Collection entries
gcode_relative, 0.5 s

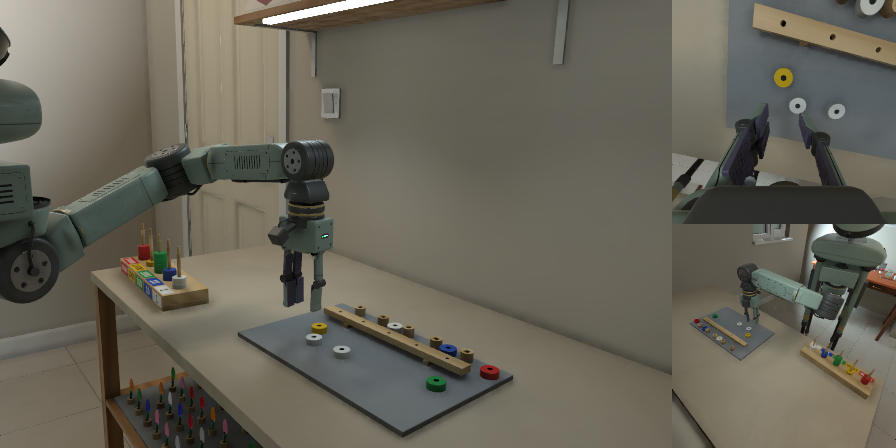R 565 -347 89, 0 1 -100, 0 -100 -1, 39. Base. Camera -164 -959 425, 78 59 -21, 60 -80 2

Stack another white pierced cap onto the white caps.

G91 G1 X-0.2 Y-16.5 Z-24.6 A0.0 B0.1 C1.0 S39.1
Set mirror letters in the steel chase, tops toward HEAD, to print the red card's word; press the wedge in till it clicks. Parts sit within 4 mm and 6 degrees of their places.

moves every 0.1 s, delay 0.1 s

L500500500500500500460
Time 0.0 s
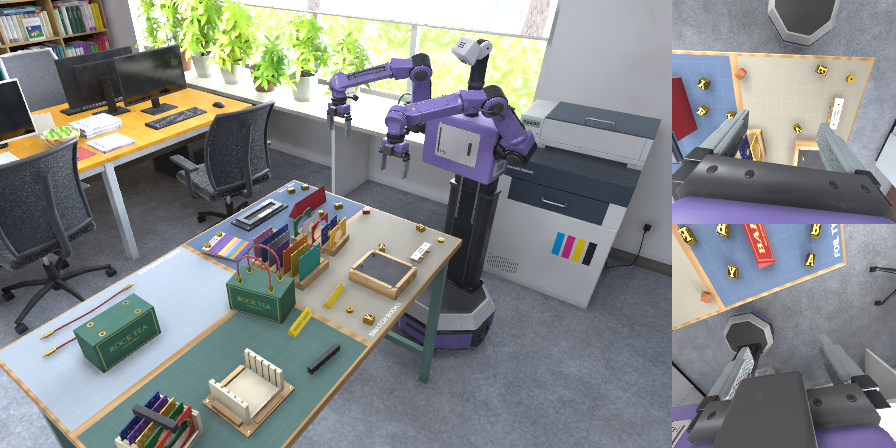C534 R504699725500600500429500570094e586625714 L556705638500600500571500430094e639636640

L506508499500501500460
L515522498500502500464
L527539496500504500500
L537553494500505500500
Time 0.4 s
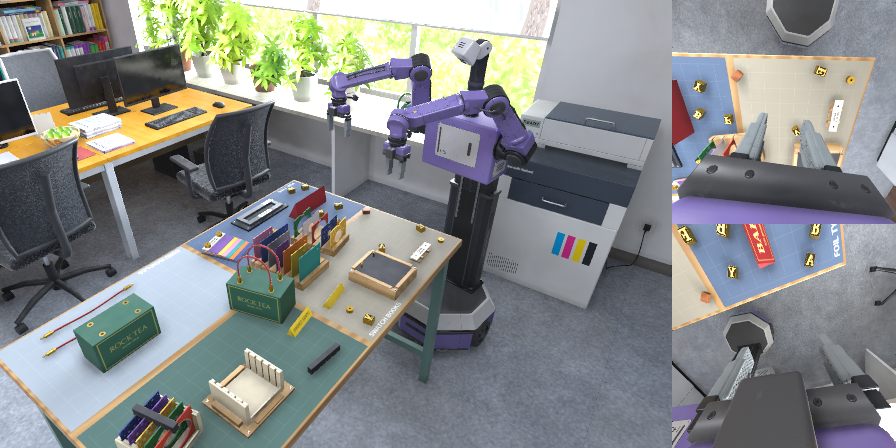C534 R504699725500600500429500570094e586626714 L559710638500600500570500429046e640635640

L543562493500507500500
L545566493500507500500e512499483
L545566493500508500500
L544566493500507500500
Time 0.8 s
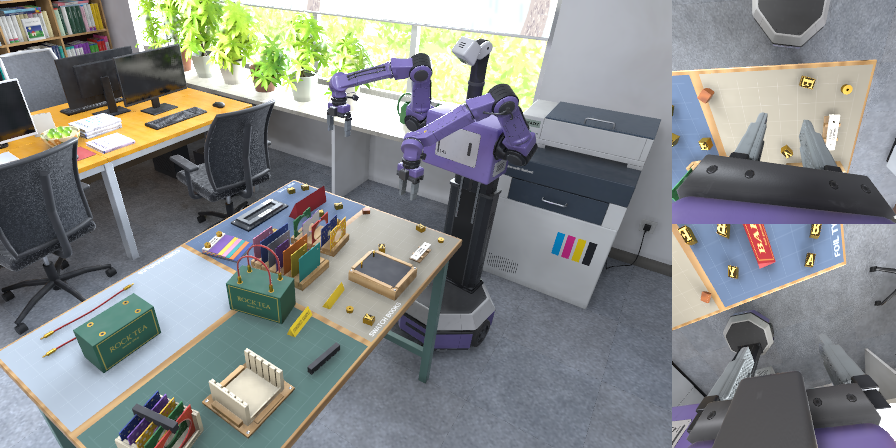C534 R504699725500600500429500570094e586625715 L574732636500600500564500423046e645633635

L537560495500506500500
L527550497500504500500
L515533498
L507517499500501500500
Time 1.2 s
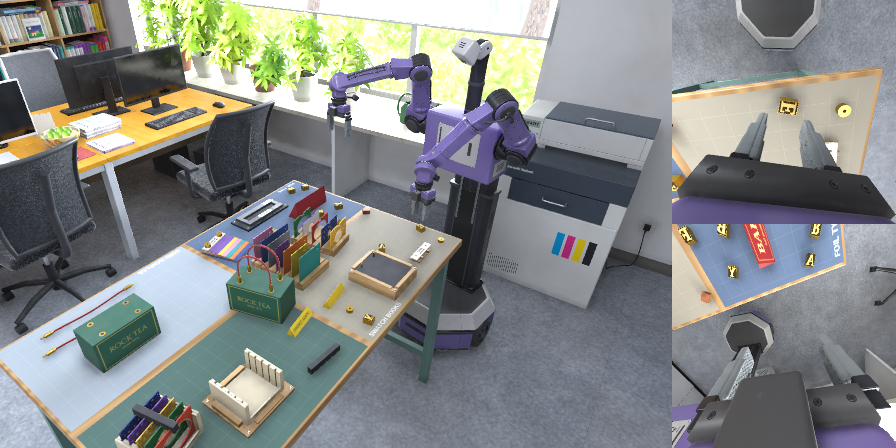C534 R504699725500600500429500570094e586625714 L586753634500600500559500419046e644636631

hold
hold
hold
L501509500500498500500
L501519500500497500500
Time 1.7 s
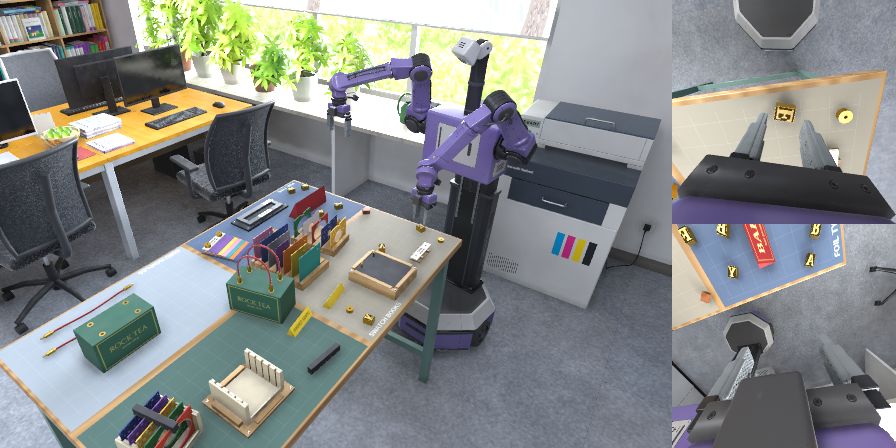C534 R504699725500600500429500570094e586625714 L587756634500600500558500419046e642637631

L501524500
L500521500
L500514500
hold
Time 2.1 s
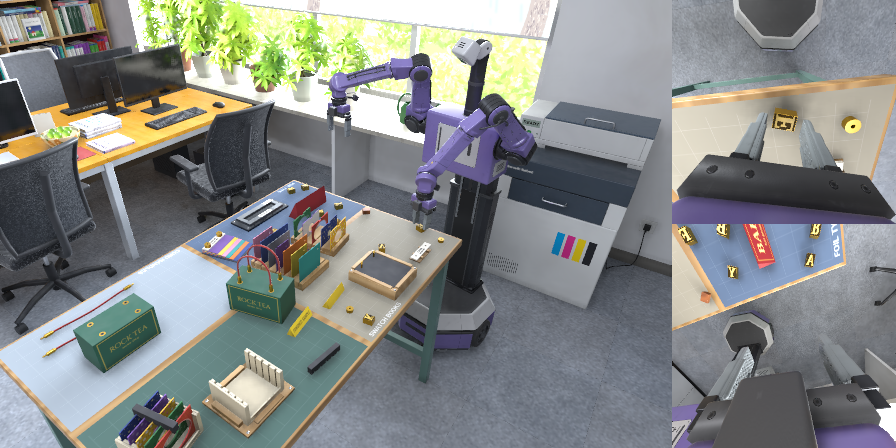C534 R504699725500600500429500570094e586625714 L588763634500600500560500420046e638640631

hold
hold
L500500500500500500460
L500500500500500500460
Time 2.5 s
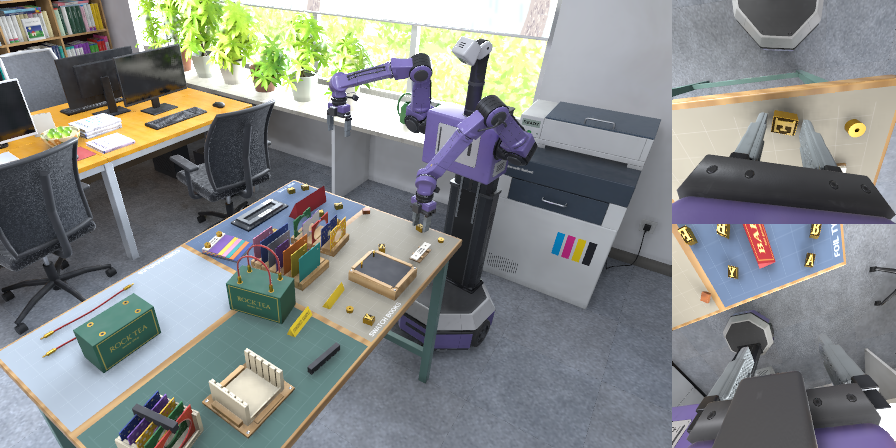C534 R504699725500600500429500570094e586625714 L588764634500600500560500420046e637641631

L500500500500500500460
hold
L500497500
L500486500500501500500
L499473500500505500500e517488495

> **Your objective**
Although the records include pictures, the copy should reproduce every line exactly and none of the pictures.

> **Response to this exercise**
gcode_relative, 0.5 s

R 565 -347 89, 0 1 -100, 0 -100 -1, 39. Base. Camera -164 -959 425, 78 59 -21, 60 -80 2

Stack another white pierced cap onto the white caps.

G91 G1 X-0.2 Y-16.5 Z-24.6 A0.0 B0.1 C1.0 S39.1
Set mirror letters in the steel chase, tops toward HEAD, to print the red card's word; press the wedge in till it clicks. Parts sit within 4 mm and 6 degrees of their places.

moves every 0.1 s, delay 0.1 s

L500500500500500500460
Time 0.0 s
C534 R504699725500600500429500570094e586625714 L556705638500600500571500430094e639636640

L506508499500501500460
L515522498500502500464
L527539496500504500500
L537553494500505500500
Time 0.4 s
C534 R504699725500600500429500570094e586626714 L559710638500600500570500429046e640635640

L543562493500507500500
L545566493500507500500e512499483
L545566493500508500500
L544566493500507500500
Time 0.8 s
C534 R504699725500600500429500570094e586625715 L574732636500600500564500423046e645633635

L537560495500506500500
L527550497500504500500
L515533498
L507517499500501500500
Time 1.2 s
C534 R504699725500600500429500570094e586625714 L586753634500600500559500419046e644636631

hold
hold
hold
L501509500500498500500
L501519500500497500500
Time 1.7 s
C534 R504699725500600500429500570094e586625714 L587756634500600500558500419046e642637631

L501524500
L500521500
L500514500
hold
Time 2.1 s
C534 R504699725500600500429500570094e586625714 L588763634500600500560500420046e638640631

hold
hold
L500500500500500500460
L500500500500500500460
Time 2.5 s
C534 R504699725500600500429500570094e586625714 L588764634500600500560500420046e637641631

L500500500500500500460
hold
L500497500
L500486500500501500500
L499473500500505500500e517488495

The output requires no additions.